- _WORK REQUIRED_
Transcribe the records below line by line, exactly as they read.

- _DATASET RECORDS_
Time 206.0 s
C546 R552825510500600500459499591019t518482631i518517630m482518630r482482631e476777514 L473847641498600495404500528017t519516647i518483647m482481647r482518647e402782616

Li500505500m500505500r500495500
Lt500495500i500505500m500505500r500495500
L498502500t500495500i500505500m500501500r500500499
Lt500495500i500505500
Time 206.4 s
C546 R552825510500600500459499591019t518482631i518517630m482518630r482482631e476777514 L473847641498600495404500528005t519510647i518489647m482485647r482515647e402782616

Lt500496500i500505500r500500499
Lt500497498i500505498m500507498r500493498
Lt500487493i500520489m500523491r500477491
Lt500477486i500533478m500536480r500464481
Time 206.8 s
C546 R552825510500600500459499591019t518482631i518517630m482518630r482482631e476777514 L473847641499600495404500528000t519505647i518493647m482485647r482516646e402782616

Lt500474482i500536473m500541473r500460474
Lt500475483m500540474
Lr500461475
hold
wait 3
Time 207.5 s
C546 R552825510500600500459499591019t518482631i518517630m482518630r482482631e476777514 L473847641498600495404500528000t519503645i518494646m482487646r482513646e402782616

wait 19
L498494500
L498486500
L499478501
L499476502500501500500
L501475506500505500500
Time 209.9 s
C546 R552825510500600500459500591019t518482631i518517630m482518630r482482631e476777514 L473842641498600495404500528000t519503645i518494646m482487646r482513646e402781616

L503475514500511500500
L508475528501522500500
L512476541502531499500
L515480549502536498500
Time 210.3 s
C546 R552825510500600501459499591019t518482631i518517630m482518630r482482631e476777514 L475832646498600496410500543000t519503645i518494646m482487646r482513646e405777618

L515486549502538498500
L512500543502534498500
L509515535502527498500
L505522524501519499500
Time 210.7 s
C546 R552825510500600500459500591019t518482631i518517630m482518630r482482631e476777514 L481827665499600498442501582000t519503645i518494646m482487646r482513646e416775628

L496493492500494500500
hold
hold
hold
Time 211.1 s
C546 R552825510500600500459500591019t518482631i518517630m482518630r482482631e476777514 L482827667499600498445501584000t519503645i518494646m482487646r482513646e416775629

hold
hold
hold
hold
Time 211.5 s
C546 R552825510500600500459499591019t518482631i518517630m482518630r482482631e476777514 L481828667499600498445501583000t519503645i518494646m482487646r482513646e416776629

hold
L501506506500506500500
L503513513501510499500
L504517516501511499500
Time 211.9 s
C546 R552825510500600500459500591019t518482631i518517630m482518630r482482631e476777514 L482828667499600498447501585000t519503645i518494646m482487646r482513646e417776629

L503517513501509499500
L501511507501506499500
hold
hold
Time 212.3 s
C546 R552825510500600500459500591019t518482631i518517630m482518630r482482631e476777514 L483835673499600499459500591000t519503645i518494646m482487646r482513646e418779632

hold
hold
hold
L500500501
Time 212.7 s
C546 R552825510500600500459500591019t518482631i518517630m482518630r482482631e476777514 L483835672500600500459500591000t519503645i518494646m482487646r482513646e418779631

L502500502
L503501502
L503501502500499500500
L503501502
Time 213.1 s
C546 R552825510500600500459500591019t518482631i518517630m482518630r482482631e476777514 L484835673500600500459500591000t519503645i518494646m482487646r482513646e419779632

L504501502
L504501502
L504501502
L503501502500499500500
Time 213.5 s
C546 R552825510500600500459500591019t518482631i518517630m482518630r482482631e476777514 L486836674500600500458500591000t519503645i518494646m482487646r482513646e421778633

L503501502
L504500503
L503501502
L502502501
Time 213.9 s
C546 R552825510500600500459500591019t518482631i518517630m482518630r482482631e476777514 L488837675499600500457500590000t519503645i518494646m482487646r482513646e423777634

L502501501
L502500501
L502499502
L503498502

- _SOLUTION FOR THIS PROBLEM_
Time 206.0 s
C546 R552825510500600500459499591019t518482631i518517630m482518630r482482631e476777514 L473847641498600495404500528017t519516647i518483647m482481647r482518647e402782616

Li500505500m500505500r500495500
Lt500495500i500505500m500505500r500495500
L498502500t500495500i500505500m500501500r500500499
Lt500495500i500505500
Time 206.4 s
C546 R552825510500600500459499591019t518482631i518517630m482518630r482482631e476777514 L473847641498600495404500528005t519510647i518489647m482485647r482515647e402782616

Lt500496500i500505500r500500499
Lt500497498i500505498m500507498r500493498
Lt500487493i500520489m500523491r500477491
Lt500477486i500533478m500536480r500464481
Time 206.8 s
C546 R552825510500600500459499591019t518482631i518517630m482518630r482482631e476777514 L473847641499600495404500528000t519505647i518493647m482485647r482516646e402782616

Lt500474482i500536473m500541473r500460474
Lt500475483m500540474
Lr500461475
hold
wait 3
Time 207.5 s
C546 R552825510500600500459499591019t518482631i518517630m482518630r482482631e476777514 L473847641498600495404500528000t519503645i518494646m482487646r482513646e402782616

wait 19
L498494500
L498486500
L499478501
L499476502500501500500
L501475506500505500500
Time 209.9 s
C546 R552825510500600500459500591019t518482631i518517630m482518630r482482631e476777514 L473842641498600495404500528000t519503645i518494646m482487646r482513646e402781616

L503475514500511500500
L508475528501522500500
L512476541502531499500
L515480549502536498500
Time 210.3 s
C546 R552825510500600501459499591019t518482631i518517630m482518630r482482631e476777514 L475832646498600496410500543000t519503645i518494646m482487646r482513646e405777618

L515486549502538498500
L512500543502534498500
L509515535502527498500
L505522524501519499500
Time 210.7 s
C546 R552825510500600500459500591019t518482631i518517630m482518630r482482631e476777514 L481827665499600498442501582000t519503645i518494646m482487646r482513646e416775628

L496493492500494500500
hold
hold
hold
Time 211.1 s
C546 R552825510500600500459500591019t518482631i518517630m482518630r482482631e476777514 L482827667499600498445501584000t519503645i518494646m482487646r482513646e416775629

hold
hold
hold
hold
Time 211.5 s
C546 R552825510500600500459499591019t518482631i518517630m482518630r482482631e476777514 L481828667499600498445501583000t519503645i518494646m482487646r482513646e416776629

hold
L501506506500506500500
L503513513501510499500
L504517516501511499500
Time 211.9 s
C546 R552825510500600500459500591019t518482631i518517630m482518630r482482631e476777514 L482828667499600498447501585000t519503645i518494646m482487646r482513646e417776629

L503517513501509499500
L501511507501506499500
hold
hold
Time 212.3 s
C546 R552825510500600500459500591019t518482631i518517630m482518630r482482631e476777514 L483835673499600499459500591000t519503645i518494646m482487646r482513646e418779632

hold
hold
hold
L500500501
Time 212.7 s
C546 R552825510500600500459500591019t518482631i518517630m482518630r482482631e476777514 L483835672500600500459500591000t519503645i518494646m482487646r482513646e418779631

L502500502
L503501502
L503501502500499500500
L503501502
Time 213.1 s
C546 R552825510500600500459500591019t518482631i518517630m482518630r482482631e476777514 L484835673500600500459500591000t519503645i518494646m482487646r482513646e419779632

L504501502
L504501502
L504501502
L503501502500499500500
Time 213.5 s
C546 R552825510500600500459500591019t518482631i518517630m482518630r482482631e476777514 L486836674500600500458500591000t519503645i518494646m482487646r482513646e421778633

L503501502
L504500503
L503501502
L502502501
Time 213.9 s
C546 R552825510500600500459500591019t518482631i518517630m482518630r482482631e476777514 L488837675499600500457500590000t519503645i518494646m482487646r482513646e423777634

L502501501
L502500501
L502499502
L503498502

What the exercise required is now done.